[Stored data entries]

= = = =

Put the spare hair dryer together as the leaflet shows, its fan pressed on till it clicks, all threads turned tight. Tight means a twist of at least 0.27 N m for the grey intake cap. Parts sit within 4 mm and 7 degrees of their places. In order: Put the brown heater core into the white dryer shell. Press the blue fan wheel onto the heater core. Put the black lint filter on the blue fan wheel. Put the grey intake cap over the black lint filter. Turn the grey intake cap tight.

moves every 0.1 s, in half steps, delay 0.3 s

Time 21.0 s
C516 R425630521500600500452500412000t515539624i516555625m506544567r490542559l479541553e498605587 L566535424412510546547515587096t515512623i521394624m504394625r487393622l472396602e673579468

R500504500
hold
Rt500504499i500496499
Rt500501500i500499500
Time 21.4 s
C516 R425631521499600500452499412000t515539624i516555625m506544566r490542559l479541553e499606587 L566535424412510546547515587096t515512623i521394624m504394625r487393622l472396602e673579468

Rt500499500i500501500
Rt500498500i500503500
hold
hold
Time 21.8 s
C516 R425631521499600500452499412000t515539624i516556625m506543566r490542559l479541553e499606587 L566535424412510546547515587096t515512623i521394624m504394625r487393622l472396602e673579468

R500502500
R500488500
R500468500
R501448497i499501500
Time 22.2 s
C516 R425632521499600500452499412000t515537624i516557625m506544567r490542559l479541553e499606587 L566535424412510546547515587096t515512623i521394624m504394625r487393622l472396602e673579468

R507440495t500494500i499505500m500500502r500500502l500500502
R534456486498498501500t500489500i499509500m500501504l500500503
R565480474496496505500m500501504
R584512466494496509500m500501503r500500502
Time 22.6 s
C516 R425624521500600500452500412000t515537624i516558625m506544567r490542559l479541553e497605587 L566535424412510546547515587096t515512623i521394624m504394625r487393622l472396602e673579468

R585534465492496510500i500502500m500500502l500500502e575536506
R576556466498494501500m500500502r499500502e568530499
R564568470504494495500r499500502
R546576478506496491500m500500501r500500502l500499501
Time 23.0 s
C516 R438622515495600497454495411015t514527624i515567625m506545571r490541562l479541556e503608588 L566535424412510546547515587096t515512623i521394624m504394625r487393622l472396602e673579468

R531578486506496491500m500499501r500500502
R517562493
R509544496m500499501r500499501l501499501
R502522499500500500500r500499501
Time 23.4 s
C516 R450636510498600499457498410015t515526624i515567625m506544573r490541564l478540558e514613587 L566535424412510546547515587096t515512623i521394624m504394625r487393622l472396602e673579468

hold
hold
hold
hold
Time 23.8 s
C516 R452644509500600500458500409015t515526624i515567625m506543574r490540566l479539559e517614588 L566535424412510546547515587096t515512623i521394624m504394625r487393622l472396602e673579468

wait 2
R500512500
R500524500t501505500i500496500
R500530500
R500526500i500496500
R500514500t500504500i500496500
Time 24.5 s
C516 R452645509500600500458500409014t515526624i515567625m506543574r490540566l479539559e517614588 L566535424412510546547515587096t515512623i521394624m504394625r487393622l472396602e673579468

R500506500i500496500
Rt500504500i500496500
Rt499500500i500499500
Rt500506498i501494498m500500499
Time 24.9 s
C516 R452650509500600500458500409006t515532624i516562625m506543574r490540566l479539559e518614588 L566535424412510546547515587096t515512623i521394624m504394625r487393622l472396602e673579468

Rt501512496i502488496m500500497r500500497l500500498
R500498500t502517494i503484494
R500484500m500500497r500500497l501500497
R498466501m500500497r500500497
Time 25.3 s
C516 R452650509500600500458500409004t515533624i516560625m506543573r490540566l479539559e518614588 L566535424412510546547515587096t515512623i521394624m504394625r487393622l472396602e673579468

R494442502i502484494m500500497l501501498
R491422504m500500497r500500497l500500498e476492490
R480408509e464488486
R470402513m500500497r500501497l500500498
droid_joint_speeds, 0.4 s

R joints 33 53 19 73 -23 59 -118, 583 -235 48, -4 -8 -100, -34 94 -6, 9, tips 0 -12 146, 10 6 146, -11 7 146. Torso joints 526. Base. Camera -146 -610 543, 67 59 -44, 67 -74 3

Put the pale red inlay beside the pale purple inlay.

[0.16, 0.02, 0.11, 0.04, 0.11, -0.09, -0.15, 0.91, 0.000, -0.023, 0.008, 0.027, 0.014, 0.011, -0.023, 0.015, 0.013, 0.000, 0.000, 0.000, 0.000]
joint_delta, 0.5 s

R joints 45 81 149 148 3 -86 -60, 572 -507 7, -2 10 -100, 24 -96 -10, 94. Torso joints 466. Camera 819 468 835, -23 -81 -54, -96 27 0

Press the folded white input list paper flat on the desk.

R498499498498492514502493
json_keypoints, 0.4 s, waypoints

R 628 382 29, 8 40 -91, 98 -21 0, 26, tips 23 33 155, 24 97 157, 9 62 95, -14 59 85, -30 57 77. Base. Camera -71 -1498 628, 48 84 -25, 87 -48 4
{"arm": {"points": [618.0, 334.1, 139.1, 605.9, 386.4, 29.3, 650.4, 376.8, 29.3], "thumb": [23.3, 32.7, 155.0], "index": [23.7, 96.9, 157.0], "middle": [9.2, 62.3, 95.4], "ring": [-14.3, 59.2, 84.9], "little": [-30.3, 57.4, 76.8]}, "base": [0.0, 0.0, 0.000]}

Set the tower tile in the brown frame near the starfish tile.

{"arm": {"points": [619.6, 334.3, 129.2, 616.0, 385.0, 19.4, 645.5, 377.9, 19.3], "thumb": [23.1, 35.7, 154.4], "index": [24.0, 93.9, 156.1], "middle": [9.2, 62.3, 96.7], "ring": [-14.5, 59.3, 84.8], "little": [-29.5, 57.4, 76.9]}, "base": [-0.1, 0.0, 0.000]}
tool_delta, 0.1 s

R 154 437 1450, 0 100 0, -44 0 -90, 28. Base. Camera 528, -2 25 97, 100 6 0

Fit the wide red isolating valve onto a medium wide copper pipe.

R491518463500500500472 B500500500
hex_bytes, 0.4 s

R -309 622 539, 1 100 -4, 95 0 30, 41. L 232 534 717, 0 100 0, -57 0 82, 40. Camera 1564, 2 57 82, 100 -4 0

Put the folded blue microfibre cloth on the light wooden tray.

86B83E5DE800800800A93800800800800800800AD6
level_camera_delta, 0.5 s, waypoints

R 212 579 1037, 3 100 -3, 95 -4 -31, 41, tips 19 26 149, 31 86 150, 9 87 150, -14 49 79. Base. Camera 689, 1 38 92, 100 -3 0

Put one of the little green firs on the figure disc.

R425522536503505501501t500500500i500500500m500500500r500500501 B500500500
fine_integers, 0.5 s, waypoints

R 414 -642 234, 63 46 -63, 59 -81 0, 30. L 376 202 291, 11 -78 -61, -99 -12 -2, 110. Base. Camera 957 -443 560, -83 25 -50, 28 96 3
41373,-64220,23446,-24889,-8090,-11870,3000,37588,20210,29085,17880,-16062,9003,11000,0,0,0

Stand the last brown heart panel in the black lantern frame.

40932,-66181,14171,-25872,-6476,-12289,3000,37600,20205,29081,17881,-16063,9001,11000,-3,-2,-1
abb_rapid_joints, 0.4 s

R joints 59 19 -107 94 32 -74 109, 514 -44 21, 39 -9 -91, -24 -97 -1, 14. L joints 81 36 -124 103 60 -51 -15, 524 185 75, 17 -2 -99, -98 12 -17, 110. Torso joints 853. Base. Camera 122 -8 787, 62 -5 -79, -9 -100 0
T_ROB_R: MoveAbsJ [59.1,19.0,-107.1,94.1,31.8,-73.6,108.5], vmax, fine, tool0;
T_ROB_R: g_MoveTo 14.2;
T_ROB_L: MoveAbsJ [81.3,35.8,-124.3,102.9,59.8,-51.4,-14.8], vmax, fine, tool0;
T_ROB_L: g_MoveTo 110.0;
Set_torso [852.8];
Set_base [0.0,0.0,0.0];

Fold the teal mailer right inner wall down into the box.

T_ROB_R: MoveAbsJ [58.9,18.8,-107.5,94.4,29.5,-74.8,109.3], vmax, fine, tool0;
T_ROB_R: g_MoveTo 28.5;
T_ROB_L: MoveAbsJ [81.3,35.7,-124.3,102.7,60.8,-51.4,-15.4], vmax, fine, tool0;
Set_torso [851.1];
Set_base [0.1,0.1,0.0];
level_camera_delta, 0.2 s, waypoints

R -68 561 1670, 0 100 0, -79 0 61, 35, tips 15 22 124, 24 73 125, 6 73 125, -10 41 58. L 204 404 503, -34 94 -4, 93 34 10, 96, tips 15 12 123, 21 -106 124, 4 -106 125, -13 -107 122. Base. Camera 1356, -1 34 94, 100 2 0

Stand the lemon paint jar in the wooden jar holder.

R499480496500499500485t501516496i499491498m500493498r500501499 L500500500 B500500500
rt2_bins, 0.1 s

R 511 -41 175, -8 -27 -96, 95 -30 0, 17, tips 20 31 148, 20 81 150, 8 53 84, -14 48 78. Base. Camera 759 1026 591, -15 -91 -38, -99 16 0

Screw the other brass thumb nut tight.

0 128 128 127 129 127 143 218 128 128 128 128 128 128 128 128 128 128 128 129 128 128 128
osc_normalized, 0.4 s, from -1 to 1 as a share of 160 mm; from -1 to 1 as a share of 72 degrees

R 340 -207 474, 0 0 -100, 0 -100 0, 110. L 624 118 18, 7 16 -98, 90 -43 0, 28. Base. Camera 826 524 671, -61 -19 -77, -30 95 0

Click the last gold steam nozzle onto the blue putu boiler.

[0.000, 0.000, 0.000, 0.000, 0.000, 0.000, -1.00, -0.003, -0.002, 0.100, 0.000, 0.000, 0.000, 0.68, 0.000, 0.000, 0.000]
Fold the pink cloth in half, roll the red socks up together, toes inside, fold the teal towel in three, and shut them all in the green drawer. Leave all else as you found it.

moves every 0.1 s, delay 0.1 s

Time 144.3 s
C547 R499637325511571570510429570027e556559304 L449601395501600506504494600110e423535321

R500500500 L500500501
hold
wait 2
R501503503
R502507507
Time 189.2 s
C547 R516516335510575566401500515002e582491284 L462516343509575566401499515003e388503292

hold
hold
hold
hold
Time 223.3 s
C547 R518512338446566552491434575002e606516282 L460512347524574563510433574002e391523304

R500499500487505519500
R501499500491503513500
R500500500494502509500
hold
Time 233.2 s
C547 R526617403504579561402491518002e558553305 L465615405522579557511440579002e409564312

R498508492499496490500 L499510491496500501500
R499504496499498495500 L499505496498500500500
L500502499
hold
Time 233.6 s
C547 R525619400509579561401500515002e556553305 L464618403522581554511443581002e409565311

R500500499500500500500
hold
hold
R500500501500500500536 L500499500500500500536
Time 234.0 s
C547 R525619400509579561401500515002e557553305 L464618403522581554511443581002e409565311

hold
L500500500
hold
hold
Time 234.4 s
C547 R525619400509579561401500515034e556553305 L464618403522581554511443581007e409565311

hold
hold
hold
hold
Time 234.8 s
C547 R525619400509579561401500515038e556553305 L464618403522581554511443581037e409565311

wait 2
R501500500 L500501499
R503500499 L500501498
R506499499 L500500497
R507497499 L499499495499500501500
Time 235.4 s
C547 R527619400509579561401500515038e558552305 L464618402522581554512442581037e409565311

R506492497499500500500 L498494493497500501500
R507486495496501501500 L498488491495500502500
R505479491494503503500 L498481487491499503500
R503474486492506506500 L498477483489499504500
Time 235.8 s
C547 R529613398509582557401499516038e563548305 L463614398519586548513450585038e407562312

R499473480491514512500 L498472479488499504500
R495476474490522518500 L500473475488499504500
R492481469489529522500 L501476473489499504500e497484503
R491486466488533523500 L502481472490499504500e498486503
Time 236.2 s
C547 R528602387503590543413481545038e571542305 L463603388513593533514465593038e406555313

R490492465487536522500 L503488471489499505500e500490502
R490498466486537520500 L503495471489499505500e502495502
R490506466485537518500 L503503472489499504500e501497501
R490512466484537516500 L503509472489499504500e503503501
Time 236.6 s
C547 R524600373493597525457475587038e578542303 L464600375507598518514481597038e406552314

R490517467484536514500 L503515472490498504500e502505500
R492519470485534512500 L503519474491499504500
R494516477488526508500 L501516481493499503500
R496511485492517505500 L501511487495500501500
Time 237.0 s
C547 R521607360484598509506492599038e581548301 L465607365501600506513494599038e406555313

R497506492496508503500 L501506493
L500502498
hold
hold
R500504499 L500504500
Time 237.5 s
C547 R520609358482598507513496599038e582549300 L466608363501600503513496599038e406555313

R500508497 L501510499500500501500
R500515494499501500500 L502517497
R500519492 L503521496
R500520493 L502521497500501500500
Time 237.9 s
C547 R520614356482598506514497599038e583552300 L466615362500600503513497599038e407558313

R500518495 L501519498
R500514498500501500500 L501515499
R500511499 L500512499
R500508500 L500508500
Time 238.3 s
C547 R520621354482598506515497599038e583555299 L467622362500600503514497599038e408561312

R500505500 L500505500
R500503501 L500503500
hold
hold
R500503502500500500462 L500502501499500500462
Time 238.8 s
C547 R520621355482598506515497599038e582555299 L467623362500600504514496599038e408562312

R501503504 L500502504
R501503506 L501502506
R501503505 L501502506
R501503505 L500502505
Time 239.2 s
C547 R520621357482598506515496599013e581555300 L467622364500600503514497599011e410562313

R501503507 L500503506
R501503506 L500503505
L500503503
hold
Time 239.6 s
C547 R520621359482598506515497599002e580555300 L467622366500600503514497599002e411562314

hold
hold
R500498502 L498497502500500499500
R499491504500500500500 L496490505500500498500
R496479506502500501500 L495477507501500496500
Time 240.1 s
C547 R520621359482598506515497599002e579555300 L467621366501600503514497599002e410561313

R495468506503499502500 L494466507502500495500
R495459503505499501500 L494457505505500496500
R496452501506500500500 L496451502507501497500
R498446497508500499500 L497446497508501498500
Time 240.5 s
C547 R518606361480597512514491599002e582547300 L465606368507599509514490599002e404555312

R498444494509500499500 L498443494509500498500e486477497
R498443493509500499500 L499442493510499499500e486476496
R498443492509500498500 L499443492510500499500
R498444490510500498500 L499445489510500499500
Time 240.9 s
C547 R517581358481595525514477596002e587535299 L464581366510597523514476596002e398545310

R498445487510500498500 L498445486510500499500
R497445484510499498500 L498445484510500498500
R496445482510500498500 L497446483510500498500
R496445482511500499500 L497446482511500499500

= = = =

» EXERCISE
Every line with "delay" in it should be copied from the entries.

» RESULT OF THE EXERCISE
moves every 0.1 s, in half steps, delay 0.3 s
moves every 0.1 s, delay 0.1 s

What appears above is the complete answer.